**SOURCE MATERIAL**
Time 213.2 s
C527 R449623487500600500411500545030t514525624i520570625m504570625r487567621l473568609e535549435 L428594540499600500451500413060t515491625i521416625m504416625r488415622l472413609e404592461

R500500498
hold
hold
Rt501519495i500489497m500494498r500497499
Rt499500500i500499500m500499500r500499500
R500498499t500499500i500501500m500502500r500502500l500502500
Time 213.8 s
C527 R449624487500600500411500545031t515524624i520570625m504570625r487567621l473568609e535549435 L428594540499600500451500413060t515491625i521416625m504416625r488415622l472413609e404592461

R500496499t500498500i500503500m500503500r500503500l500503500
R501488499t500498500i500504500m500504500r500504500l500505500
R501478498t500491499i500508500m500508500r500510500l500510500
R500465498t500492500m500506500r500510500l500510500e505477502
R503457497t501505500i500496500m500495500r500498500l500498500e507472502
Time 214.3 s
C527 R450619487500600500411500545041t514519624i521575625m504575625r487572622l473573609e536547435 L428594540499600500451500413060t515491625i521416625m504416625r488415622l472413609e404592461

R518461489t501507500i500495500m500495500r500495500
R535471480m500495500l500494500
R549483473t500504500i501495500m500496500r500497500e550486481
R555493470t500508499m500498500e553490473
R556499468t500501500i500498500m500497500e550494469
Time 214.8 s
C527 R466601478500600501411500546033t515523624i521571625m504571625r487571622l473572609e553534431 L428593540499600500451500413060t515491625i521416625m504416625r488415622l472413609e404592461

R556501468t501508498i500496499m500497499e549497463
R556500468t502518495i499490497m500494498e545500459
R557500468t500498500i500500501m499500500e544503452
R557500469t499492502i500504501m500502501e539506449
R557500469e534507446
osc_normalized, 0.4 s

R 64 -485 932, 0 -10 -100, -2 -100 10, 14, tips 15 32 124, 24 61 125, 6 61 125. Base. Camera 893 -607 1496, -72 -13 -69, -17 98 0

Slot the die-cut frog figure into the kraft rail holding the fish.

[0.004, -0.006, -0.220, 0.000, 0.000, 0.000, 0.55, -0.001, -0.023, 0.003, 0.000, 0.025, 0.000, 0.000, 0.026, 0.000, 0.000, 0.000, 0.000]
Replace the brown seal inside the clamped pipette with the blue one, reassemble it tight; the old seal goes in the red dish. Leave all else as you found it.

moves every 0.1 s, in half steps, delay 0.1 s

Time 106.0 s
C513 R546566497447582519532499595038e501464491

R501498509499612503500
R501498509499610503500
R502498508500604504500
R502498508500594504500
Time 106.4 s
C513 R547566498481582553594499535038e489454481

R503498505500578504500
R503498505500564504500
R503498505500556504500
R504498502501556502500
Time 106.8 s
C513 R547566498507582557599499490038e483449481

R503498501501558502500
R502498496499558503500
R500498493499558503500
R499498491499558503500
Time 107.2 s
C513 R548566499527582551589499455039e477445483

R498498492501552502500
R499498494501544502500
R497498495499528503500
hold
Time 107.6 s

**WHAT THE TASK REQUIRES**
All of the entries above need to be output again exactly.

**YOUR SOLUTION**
Time 213.2 s
C527 R449623487500600500411500545030t514525624i520570625m504570625r487567621l473568609e535549435 L428594540499600500451500413060t515491625i521416625m504416625r488415622l472413609e404592461

R500500498
hold
hold
Rt501519495i500489497m500494498r500497499
Rt499500500i500499500m500499500r500499500
R500498499t500499500i500501500m500502500r500502500l500502500
Time 213.8 s
C527 R449624487500600500411500545031t515524624i520570625m504570625r487567621l473568609e535549435 L428594540499600500451500413060t515491625i521416625m504416625r488415622l472413609e404592461

R500496499t500498500i500503500m500503500r500503500l500503500
R501488499t500498500i500504500m500504500r500504500l500505500
R501478498t500491499i500508500m500508500r500510500l500510500
R500465498t500492500m500506500r500510500l500510500e505477502
R503457497t501505500i500496500m500495500r500498500l500498500e507472502
Time 214.3 s
C527 R450619487500600500411500545041t514519624i521575625m504575625r487572622l473573609e536547435 L428594540499600500451500413060t515491625i521416625m504416625r488415622l472413609e404592461

R518461489t501507500i500495500m500495500r500495500
R535471480m500495500l500494500
R549483473t500504500i501495500m500496500r500497500e550486481
R555493470t500508499m500498500e553490473
R556499468t500501500i500498500m500497500e550494469
Time 214.8 s
C527 R466601478500600501411500546033t515523624i521571625m504571625r487571622l473572609e553534431 L428593540499600500451500413060t515491625i521416625m504416625r488415622l472413609e404592461

R556501468t501508498i500496499m500497499e549497463
R556500468t502518495i499490497m500494498e545500459
R557500468t500498500i500500501m499500500e544503452
R557500469t499492502i500504501m500502501e539506449
R557500469e534507446
osc_normalized, 0.4 s

R 64 -485 932, 0 -10 -100, -2 -100 10, 14, tips 15 32 124, 24 61 125, 6 61 125. Base. Camera 893 -607 1496, -72 -13 -69, -17 98 0

Slot the die-cut frog figure into the kraft rail holding the fish.

[0.004, -0.006, -0.220, 0.000, 0.000, 0.000, 0.55, -0.001, -0.023, 0.003, 0.000, 0.025, 0.000, 0.000, 0.026, 0.000, 0.000, 0.000, 0.000]
Replace the brown seal inside the clamped pipette with the blue one, reassemble it tight; the old seal goes in the red dish. Leave all else as you found it.

moves every 0.1 s, in half steps, delay 0.1 s

Time 106.0 s
C513 R546566497447582519532499595038e501464491

R501498509499612503500
R501498509499610503500
R502498508500604504500
R502498508500594504500
Time 106.4 s
C513 R547566498481582553594499535038e489454481

R503498505500578504500
R503498505500564504500
R503498505500556504500
R504498502501556502500
Time 106.8 s
C513 R547566498507582557599499490038e483449481

R503498501501558502500
R502498496499558503500
R500498493499558503500
R499498491499558503500
Time 107.2 s
C513 R548566499527582551589499455039e477445483

R498498492501552502500
R499498494501544502500
R497498495499528503500
hold
Time 107.6 s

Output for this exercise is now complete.